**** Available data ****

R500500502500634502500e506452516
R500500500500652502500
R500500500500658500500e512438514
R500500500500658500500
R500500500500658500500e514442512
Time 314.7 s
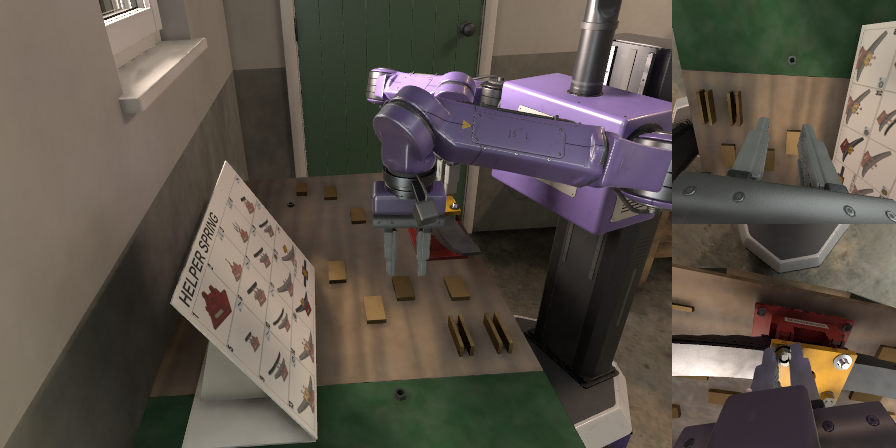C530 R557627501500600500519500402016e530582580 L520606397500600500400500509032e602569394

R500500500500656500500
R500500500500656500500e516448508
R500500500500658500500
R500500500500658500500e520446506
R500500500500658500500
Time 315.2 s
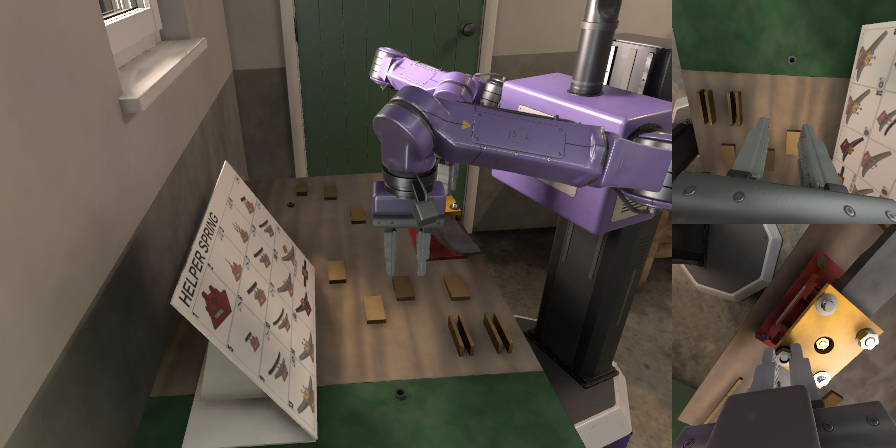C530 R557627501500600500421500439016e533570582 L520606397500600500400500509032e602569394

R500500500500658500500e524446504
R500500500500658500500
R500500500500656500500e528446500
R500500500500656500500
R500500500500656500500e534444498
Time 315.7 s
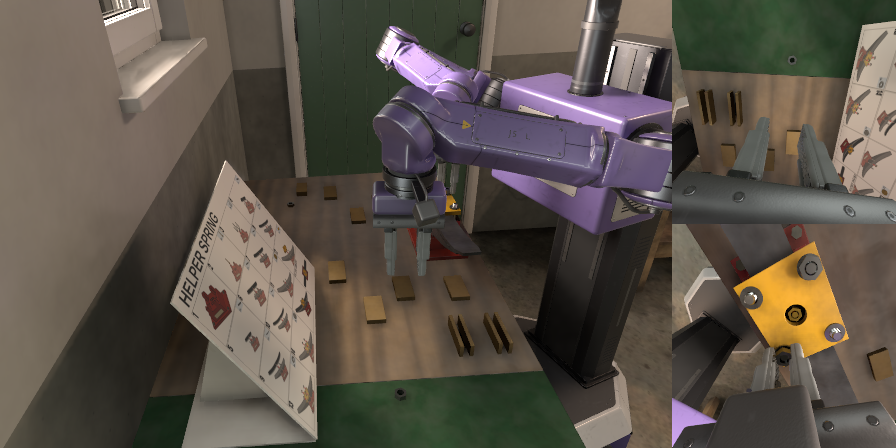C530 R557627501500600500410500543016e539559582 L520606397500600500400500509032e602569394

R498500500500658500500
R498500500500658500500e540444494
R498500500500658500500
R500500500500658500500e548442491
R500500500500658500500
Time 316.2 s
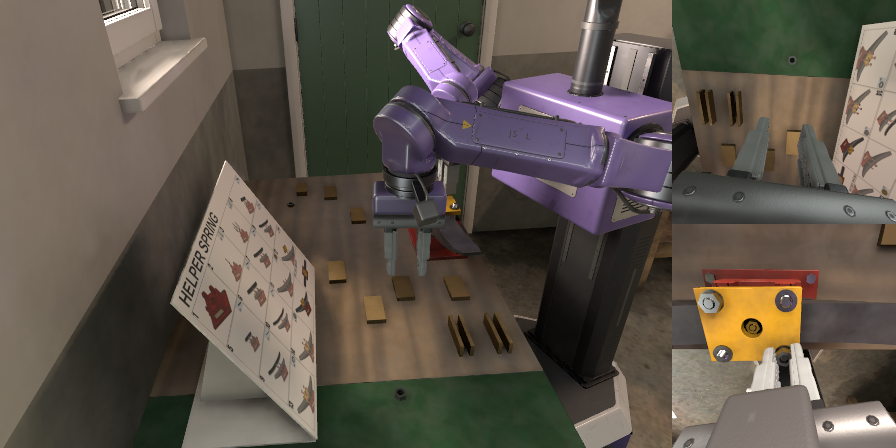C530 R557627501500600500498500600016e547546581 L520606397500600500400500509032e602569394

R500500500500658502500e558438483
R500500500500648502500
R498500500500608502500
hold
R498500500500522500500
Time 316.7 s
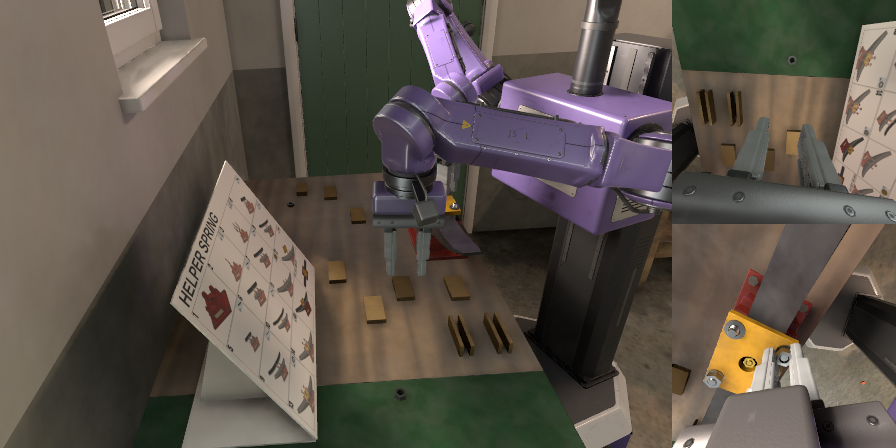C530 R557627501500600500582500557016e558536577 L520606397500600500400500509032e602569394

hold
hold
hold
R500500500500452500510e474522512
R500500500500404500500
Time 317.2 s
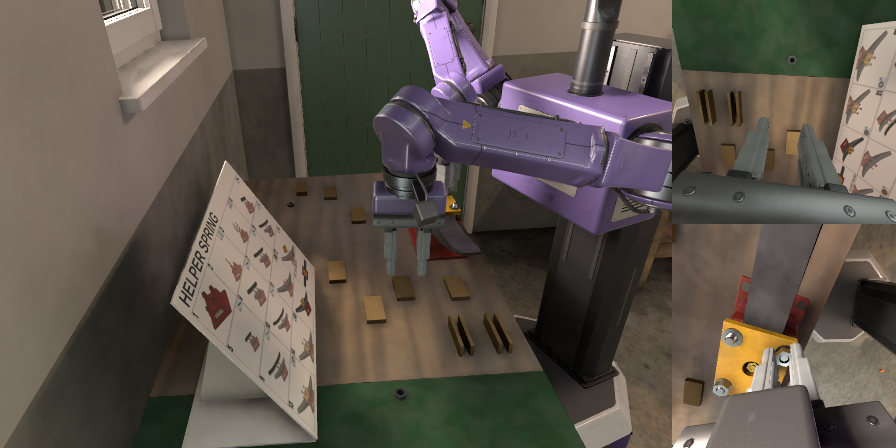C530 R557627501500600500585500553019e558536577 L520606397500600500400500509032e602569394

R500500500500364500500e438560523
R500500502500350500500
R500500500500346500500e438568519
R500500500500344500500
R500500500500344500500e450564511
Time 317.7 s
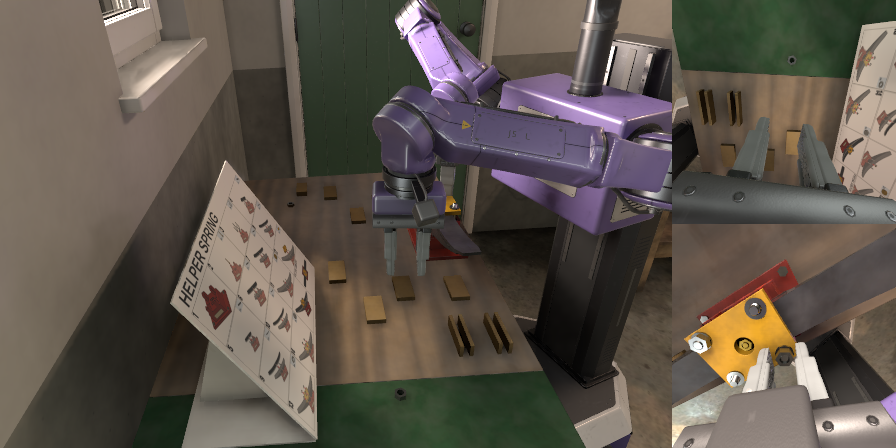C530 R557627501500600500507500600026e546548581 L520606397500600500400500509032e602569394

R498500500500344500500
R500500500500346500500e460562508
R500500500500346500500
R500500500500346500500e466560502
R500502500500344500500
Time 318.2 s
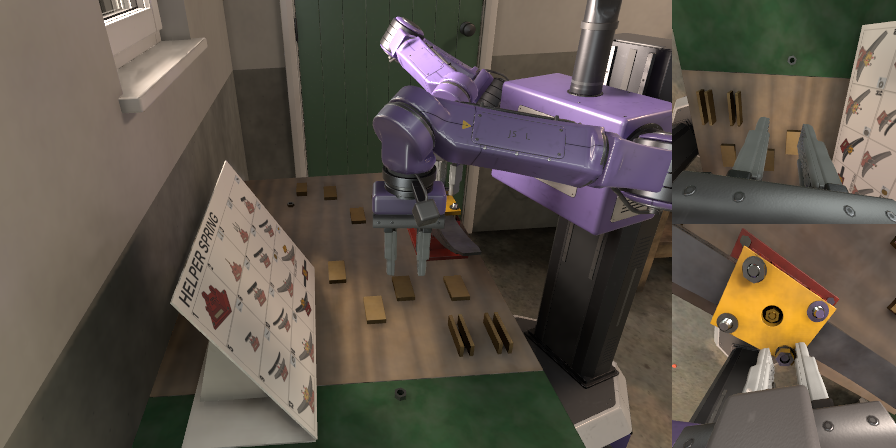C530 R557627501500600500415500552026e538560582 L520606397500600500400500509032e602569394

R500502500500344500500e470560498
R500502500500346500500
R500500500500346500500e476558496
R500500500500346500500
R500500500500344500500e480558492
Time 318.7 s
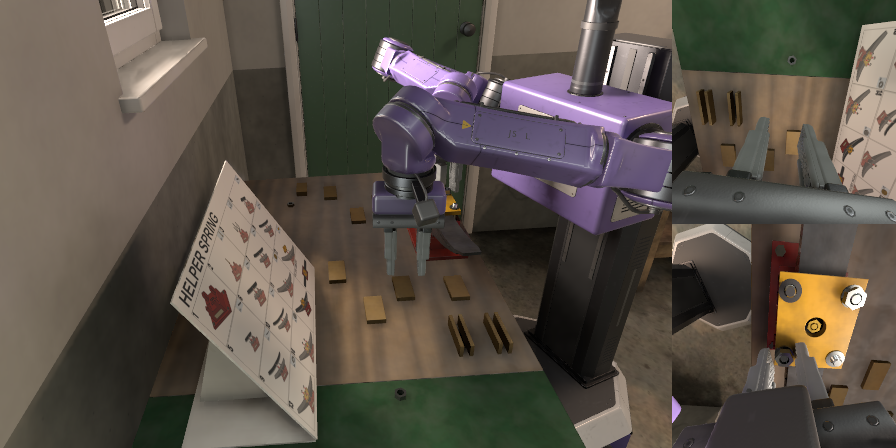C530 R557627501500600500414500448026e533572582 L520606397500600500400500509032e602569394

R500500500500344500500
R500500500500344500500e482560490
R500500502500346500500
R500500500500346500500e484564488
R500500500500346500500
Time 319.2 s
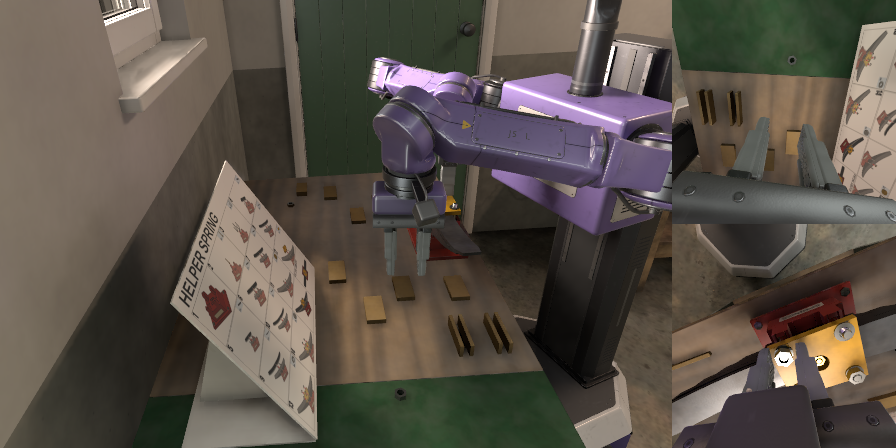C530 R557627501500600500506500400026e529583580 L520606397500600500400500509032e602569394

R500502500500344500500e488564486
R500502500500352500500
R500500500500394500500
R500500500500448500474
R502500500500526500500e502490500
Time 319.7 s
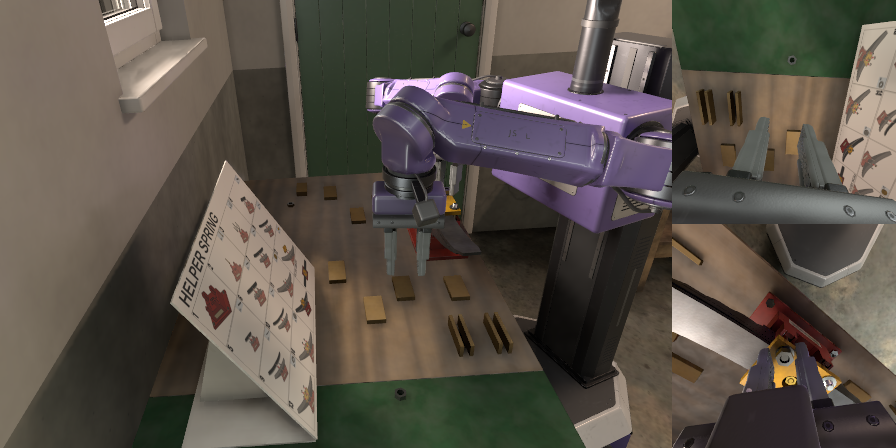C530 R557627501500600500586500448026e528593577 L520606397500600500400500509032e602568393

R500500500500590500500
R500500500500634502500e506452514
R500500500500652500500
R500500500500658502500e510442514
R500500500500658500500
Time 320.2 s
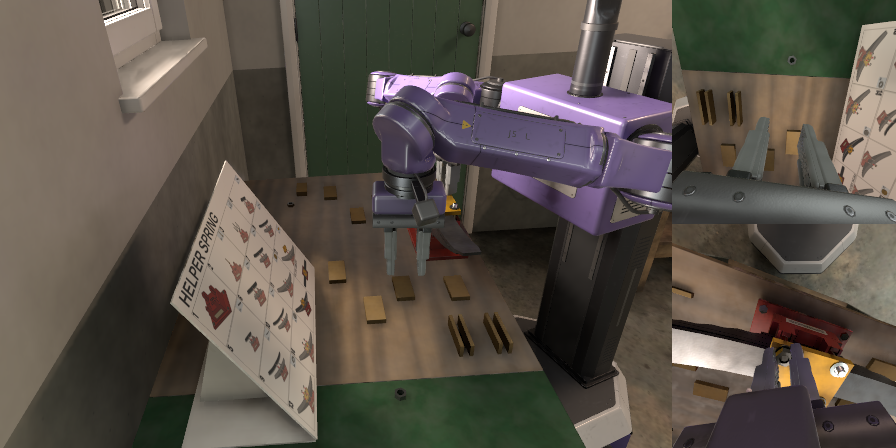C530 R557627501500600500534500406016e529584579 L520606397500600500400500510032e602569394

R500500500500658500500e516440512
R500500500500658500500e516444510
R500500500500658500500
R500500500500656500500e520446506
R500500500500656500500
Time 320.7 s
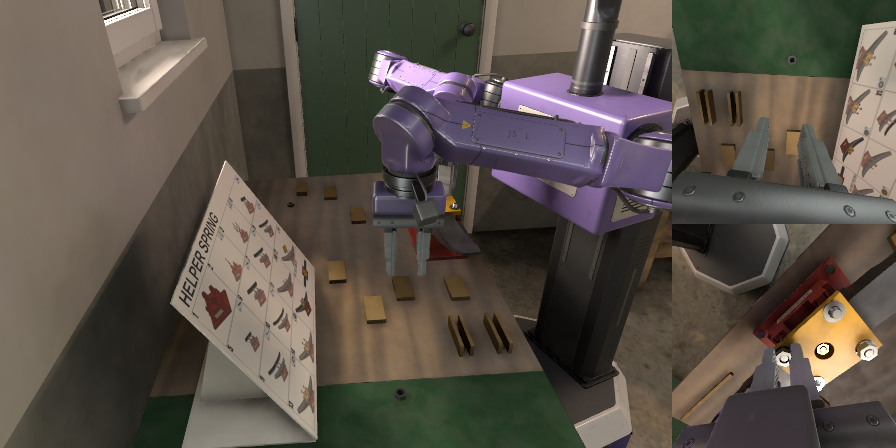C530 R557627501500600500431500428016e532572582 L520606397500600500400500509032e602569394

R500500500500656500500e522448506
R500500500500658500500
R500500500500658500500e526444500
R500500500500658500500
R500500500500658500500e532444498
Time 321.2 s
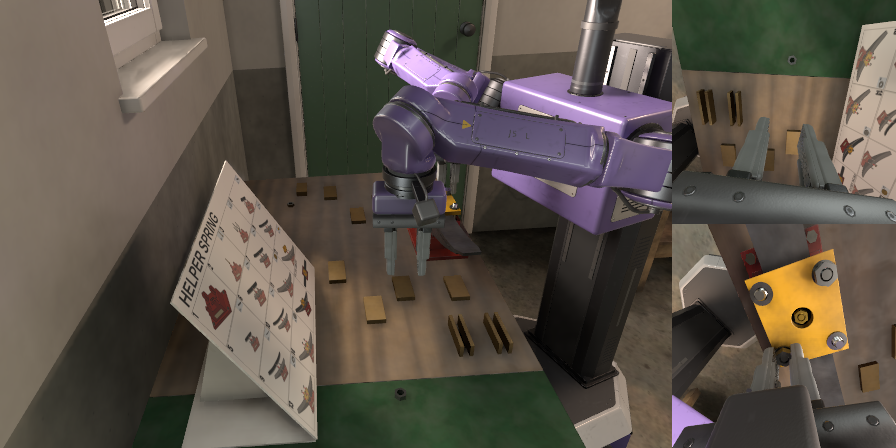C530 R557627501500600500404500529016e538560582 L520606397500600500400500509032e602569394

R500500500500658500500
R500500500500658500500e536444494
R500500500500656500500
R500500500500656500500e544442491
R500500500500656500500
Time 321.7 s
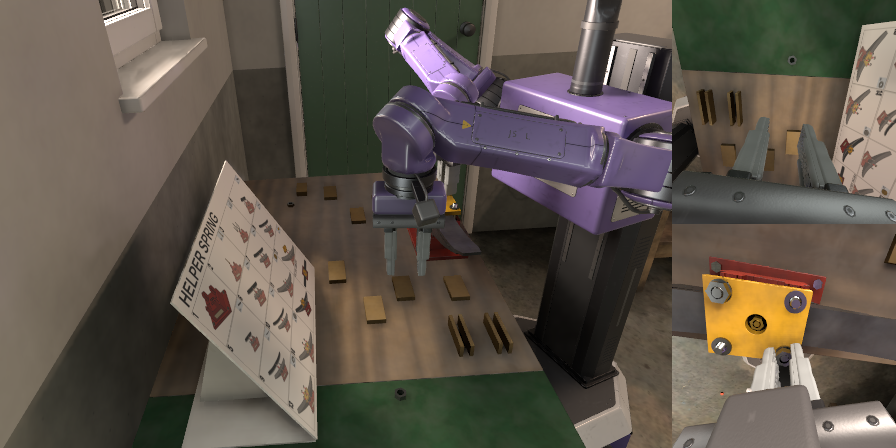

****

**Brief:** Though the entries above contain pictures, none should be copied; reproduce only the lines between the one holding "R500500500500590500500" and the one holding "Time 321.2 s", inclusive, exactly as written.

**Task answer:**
R500500500500590500500
R500500500500634502500e506452514
R500500500500652500500
R500500500500658502500e510442514
R500500500500658500500
Time 320.2 s
C530 R557627501500600500534500406016e529584579 L520606397500600500400500510032e602569394

R500500500500658500500e516440512
R500500500500658500500e516444510
R500500500500658500500
R500500500500656500500e520446506
R500500500500656500500
Time 320.7 s
C530 R557627501500600500431500428016e532572582 L520606397500600500400500509032e602569394

R500500500500656500500e522448506
R500500500500658500500
R500500500500658500500e526444500
R500500500500658500500
R500500500500658500500e532444498
Time 321.2 s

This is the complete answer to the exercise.